Appalachian Power Company
1 Riverside Plaza, 28th Floor
Columbus, Ohio 43215
Appalachian Consumer Rate Relief Funding LLC
1 Riverside Plaza, 28th Floor
Columbus, Ohio 43215
October 24, 2013
Securities and Exchange Commission
100 F Street, N.E.
Washington, D.C. 20549
Attn: Arthur C. Sandel and Lulu Cheng, Esq.
| Re: | Appalachian Power Company |
| Appalachian Consumer Rate Relief Funding LLC |
| Registration Statement on Form S-3 |
| File Nos. 333-191392 and 333-191392-01 |
Ladies and Gentlemen:
Appalachian Power Company and Appalachian Consumer Rate Relief Funding LLC (collectively, the “Registrants”) jointly thank you for your letter of comments dated October 18, 2013 (the “Letter”) that relate to the Form S-3 registration statement referenced above (the “Registration Statement”).

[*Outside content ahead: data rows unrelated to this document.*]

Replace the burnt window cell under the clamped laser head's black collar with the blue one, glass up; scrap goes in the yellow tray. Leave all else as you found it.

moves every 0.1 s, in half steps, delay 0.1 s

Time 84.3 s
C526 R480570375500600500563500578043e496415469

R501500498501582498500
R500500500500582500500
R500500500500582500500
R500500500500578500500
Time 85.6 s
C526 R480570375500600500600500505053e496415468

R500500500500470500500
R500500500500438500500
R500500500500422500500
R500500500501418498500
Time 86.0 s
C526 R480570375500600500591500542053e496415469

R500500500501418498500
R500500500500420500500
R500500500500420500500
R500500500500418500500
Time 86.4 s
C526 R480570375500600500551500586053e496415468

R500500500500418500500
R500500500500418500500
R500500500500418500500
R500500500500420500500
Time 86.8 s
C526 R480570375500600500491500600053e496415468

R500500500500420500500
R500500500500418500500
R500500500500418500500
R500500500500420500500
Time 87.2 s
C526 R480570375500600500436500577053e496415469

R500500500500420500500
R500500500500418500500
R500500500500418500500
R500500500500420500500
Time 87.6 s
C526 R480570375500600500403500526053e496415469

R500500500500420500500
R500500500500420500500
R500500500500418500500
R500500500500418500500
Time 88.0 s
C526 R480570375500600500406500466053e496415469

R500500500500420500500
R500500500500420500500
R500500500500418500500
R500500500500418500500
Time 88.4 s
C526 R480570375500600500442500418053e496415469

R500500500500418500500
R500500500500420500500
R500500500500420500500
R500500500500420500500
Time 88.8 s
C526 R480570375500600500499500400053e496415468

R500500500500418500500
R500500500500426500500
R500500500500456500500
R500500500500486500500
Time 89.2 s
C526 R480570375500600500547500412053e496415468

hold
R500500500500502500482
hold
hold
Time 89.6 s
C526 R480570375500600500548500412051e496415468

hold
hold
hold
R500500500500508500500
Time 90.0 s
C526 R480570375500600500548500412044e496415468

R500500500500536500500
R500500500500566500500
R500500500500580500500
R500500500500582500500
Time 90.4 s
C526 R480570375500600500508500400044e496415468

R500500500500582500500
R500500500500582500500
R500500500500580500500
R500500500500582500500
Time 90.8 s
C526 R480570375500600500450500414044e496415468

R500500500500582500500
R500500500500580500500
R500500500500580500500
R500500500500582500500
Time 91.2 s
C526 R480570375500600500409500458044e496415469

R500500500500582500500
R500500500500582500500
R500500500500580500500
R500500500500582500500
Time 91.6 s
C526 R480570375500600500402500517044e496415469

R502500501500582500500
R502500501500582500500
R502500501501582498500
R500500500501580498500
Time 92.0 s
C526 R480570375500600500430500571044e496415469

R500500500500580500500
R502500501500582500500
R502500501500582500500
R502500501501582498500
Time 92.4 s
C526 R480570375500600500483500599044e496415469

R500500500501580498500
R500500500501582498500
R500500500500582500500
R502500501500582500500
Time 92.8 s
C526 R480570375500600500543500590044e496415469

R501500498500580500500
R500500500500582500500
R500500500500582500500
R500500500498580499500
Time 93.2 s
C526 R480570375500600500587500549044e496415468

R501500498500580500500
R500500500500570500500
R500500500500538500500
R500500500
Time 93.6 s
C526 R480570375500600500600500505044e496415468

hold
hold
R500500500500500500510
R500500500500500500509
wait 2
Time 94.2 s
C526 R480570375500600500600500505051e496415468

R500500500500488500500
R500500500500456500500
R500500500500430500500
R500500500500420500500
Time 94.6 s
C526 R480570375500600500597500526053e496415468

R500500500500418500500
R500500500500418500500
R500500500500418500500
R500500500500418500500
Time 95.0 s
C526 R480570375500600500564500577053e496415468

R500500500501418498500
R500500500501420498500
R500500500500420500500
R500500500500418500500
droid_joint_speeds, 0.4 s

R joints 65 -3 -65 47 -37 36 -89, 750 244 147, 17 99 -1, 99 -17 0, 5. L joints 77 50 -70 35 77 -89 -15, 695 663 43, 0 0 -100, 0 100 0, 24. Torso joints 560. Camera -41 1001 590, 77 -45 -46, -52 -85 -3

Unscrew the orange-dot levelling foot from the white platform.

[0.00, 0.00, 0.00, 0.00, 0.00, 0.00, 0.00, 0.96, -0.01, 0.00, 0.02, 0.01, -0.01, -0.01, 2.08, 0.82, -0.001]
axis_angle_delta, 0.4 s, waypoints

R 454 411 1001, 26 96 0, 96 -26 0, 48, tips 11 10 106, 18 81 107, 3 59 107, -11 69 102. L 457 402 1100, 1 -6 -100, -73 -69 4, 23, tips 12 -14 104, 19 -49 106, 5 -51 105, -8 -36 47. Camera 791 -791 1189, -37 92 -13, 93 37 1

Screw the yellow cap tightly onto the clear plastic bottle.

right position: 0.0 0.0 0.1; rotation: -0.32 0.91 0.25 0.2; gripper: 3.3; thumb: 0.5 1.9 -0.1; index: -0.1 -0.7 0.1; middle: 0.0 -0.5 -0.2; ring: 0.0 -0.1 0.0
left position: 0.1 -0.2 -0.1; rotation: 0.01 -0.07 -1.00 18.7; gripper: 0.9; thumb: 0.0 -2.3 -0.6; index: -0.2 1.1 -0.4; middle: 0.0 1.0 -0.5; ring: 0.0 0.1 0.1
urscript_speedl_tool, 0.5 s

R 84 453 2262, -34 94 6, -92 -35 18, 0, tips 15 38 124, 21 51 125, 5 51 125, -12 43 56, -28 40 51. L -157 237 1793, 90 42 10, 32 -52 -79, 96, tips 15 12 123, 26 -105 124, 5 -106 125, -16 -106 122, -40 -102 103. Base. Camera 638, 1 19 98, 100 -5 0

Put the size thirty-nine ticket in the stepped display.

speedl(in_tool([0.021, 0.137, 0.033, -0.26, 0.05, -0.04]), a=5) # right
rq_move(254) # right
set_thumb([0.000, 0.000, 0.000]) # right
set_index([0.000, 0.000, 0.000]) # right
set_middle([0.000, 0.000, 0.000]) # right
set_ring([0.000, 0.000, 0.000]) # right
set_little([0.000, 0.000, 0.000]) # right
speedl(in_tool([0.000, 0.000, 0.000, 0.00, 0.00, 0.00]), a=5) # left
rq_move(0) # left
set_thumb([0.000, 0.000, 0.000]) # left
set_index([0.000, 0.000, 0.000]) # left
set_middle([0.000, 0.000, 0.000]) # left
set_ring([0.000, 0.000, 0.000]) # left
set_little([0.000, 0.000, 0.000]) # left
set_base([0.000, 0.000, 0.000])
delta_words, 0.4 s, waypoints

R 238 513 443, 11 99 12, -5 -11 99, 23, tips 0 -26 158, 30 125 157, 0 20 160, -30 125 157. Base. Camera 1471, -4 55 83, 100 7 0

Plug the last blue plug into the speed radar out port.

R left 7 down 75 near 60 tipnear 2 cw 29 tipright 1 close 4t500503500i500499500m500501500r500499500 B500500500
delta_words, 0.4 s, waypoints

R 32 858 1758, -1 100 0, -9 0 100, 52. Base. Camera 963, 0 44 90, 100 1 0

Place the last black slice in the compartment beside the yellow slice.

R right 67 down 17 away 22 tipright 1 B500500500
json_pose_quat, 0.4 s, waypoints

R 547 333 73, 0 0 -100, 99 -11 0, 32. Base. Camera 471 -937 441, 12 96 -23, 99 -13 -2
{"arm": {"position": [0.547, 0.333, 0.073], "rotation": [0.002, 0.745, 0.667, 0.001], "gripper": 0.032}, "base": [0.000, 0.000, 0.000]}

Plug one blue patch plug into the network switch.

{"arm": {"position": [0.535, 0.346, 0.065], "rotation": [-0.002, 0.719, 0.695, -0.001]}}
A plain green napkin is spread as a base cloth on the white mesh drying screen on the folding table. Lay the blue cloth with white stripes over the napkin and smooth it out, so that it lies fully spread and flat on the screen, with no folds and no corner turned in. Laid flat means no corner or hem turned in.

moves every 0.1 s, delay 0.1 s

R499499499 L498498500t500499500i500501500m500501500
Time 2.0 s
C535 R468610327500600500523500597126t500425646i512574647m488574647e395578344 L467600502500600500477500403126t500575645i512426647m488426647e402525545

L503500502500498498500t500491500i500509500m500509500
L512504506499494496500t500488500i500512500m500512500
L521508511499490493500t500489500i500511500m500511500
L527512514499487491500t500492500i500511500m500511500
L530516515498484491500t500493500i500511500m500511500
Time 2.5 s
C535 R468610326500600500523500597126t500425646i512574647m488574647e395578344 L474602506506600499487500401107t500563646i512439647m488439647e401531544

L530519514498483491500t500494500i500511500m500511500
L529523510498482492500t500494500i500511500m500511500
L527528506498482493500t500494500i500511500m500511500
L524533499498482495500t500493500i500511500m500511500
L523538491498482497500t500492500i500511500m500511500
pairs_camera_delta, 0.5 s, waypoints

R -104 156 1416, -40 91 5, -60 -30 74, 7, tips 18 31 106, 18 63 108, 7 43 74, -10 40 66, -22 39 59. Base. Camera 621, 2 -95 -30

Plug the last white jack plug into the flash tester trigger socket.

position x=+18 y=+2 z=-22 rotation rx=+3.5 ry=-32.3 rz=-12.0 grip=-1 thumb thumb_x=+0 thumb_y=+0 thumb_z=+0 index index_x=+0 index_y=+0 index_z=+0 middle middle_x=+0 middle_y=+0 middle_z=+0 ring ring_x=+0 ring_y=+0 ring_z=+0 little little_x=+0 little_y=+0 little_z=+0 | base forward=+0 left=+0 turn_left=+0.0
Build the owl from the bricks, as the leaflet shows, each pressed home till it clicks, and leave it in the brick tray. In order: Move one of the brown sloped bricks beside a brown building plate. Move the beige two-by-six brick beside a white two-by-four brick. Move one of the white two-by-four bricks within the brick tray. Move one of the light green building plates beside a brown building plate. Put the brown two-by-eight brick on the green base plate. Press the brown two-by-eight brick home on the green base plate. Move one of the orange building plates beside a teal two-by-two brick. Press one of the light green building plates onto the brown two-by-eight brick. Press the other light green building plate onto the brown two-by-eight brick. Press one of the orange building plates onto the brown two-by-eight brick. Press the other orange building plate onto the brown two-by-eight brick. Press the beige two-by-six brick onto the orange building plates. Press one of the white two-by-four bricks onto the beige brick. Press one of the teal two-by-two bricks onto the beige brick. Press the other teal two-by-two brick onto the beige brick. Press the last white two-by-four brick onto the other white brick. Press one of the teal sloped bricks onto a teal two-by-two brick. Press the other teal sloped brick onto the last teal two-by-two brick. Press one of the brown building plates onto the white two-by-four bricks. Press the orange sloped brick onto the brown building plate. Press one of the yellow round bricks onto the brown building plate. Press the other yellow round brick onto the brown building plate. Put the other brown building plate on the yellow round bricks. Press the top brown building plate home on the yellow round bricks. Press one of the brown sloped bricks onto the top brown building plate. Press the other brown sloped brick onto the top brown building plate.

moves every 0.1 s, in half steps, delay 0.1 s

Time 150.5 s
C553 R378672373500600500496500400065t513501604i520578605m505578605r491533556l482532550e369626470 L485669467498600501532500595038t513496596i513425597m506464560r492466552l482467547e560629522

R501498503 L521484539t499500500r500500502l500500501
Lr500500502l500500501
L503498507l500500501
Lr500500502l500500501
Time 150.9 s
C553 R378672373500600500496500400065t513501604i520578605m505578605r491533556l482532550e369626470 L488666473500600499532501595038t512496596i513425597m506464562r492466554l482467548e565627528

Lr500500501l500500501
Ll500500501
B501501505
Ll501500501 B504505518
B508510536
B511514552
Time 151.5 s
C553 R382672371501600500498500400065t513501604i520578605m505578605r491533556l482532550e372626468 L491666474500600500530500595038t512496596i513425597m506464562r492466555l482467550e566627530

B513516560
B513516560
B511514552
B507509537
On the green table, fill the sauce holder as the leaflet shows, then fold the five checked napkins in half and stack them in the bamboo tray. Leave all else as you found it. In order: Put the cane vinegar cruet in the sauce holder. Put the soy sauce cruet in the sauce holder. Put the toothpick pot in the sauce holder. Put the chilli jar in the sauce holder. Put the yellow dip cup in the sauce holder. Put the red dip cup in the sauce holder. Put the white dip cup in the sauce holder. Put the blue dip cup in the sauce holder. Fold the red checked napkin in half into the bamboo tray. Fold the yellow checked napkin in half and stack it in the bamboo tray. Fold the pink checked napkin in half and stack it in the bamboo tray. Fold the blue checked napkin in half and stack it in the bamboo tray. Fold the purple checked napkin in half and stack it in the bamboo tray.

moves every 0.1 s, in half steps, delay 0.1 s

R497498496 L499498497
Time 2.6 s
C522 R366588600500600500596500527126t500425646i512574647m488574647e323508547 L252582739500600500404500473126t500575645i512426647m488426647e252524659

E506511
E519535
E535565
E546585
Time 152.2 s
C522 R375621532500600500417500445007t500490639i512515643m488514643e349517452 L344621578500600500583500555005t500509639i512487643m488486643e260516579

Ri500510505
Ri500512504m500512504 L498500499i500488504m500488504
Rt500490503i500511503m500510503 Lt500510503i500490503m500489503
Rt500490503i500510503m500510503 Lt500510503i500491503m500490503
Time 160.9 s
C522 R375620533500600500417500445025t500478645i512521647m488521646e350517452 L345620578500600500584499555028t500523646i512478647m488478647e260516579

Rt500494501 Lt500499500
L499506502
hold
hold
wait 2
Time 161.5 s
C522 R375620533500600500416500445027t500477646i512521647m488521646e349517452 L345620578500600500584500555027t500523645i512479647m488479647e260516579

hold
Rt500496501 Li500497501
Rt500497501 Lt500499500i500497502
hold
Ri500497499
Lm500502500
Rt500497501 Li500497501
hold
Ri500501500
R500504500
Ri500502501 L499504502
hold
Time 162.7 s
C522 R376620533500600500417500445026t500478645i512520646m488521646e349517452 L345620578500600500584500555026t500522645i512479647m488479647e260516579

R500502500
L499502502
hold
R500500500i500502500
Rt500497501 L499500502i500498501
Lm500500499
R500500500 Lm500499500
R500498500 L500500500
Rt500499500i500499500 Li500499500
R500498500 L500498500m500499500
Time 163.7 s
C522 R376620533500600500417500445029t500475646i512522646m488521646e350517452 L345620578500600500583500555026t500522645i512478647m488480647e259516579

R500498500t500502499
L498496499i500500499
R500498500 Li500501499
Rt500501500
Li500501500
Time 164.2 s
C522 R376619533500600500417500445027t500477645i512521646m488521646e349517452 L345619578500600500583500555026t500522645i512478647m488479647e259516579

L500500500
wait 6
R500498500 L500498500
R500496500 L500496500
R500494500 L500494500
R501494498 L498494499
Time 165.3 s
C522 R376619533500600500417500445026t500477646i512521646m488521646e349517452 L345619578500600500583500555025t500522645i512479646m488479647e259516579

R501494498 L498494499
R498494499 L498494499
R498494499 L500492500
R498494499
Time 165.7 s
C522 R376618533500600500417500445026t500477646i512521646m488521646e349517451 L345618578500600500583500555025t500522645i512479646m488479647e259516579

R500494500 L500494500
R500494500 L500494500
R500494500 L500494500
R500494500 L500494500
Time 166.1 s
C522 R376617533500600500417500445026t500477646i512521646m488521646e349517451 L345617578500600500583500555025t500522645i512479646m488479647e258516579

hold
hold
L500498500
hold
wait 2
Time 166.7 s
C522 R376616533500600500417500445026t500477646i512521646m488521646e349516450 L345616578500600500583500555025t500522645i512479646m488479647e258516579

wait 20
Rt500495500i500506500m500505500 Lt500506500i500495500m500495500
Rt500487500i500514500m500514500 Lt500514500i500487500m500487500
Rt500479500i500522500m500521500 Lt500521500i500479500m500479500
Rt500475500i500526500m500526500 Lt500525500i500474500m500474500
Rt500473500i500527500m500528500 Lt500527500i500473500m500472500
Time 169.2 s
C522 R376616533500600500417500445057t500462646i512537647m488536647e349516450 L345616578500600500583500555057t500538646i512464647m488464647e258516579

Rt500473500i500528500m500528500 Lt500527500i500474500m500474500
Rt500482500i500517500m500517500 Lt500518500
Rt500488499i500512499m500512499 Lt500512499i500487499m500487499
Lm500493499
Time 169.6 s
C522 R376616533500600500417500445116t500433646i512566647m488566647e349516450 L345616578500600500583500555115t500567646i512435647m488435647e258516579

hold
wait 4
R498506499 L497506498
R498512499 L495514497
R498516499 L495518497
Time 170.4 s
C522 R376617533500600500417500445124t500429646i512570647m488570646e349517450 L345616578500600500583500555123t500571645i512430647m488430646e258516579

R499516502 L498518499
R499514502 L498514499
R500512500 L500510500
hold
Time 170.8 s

We have revised the Registration Statement in response to the Letter, and have also made other related revisions and updating changes where appropriate to the base prospectus and prospectus supplement, and we have, concurrently with the delivery of this letter, filed an Amendment No. 1 to the Registration Statement, including all outstanding exhibits. For your convenience, we have attached to this letter marked pages from the Registration Statement showing the relevant changes.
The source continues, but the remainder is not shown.